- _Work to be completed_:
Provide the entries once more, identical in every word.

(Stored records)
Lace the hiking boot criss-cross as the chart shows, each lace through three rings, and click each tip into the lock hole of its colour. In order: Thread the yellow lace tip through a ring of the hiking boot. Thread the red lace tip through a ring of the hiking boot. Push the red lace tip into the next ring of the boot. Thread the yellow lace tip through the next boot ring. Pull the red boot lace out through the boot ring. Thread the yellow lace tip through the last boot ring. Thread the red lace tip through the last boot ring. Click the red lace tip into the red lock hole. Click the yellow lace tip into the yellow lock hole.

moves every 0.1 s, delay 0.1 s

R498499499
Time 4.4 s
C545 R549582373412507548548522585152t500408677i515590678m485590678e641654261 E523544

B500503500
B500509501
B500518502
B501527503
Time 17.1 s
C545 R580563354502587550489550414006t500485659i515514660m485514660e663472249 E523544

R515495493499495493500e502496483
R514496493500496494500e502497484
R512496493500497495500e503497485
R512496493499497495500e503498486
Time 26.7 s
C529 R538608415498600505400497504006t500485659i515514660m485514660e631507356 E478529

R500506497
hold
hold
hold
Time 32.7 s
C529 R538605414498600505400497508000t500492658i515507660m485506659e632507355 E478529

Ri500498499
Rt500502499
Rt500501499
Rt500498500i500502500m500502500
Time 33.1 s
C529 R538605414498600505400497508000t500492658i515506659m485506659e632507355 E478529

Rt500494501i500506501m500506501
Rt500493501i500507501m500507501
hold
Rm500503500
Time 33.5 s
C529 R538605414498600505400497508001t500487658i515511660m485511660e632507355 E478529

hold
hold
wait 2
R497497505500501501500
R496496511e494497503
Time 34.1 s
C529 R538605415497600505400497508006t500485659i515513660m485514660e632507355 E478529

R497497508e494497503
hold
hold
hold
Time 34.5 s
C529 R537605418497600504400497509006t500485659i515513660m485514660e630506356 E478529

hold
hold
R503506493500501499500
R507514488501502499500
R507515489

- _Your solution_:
Lace the hiking boot criss-cross as the chart shows, each lace through three rings, and click each tip into the lock hole of its colour. In order: Thread the yellow lace tip through a ring of the hiking boot. Thread the red lace tip through a ring of the hiking boot. Push the red lace tip into the next ring of the boot. Thread the yellow lace tip through the next boot ring. Pull the red boot lace out through the boot ring. Thread the yellow lace tip through the last boot ring. Thread the red lace tip through the last boot ring. Click the red lace tip into the red lock hole. Click the yellow lace tip into the yellow lock hole.

moves every 0.1 s, delay 0.1 s

R498499499
Time 4.4 s
C545 R549582373412507548548522585152t500408677i515590678m485590678e641654261 E523544

B500503500
B500509501
B500518502
B501527503
Time 17.1 s
C545 R580563354502587550489550414006t500485659i515514660m485514660e663472249 E523544

R515495493499495493500e502496483
R514496493500496494500e502497484
R512496493500497495500e503497485
R512496493499497495500e503498486
Time 26.7 s
C529 R538608415498600505400497504006t500485659i515514660m485514660e631507356 E478529

R500506497
hold
hold
hold
Time 32.7 s
C529 R538605414498600505400497508000t500492658i515507660m485506659e632507355 E478529

Ri500498499
Rt500502499
Rt500501499
Rt500498500i500502500m500502500
Time 33.1 s
C529 R538605414498600505400497508000t500492658i515506659m485506659e632507355 E478529

Rt500494501i500506501m500506501
Rt500493501i500507501m500507501
hold
Rm500503500
Time 33.5 s
C529 R538605414498600505400497508001t500487658i515511660m485511660e632507355 E478529

hold
hold
wait 2
R497497505500501501500
R496496511e494497503
Time 34.1 s
C529 R538605415497600505400497508006t500485659i515513660m485514660e632507355 E478529

R497497508e494497503
hold
hold
hold
Time 34.5 s
C529 R537605418497600504400497509006t500485659i515513660m485514660e630506356 E478529

hold
hold
R503506493500501499500
R507514488501502499500
R507515489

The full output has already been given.